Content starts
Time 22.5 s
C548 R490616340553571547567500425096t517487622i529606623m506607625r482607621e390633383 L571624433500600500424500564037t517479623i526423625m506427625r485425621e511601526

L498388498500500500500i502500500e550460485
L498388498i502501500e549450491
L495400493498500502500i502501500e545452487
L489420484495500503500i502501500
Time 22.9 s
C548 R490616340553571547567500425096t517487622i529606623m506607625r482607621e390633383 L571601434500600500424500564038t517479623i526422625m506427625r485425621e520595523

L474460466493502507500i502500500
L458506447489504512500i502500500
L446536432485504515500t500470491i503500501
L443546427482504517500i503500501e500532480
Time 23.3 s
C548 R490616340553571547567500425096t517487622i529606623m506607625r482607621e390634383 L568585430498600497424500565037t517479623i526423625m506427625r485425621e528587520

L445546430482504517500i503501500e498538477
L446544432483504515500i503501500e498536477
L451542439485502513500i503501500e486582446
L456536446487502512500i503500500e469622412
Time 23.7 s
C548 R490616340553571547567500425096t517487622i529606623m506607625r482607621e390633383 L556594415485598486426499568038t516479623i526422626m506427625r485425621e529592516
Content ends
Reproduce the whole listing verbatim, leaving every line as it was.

Time 22.5 s
C548 R490616340553571547567500425096t517487622i529606623m506607625r482607621e390633383 L571624433500600500424500564037t517479623i526423625m506427625r485425621e511601526

L498388498500500500500i502500500e550460485
L498388498i502501500e549450491
L495400493498500502500i502501500e545452487
L489420484495500503500i502501500
Time 22.9 s
C548 R490616340553571547567500425096t517487622i529606623m506607625r482607621e390633383 L571601434500600500424500564038t517479623i526422625m506427625r485425621e520595523

L474460466493502507500i502500500
L458506447489504512500i502500500
L446536432485504515500t500470491i503500501
L443546427482504517500i503500501e500532480
Time 23.3 s
C548 R490616340553571547567500425096t517487622i529606623m506607625r482607621e390634383 L568585430498600497424500565037t517479623i526423625m506427625r485425621e528587520

L445546430482504517500i503501500e498538477
L446544432483504515500i503501500e498536477
L451542439485502513500i503501500e486582446
L456536446487502512500i503500500e469622412
Time 23.7 s
C548 R490616340553571547567500425096t517487622i529606623m506607625r482607621e390633383 L556594415485598486426499568038t516479623i526422626m506427625r485425621e529592516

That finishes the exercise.